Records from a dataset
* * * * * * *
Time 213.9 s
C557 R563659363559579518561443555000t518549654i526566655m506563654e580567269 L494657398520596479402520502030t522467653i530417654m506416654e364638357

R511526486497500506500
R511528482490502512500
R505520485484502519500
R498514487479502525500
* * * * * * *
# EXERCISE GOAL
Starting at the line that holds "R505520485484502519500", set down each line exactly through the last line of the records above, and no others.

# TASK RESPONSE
R505520485484502519500
R498514487479502525500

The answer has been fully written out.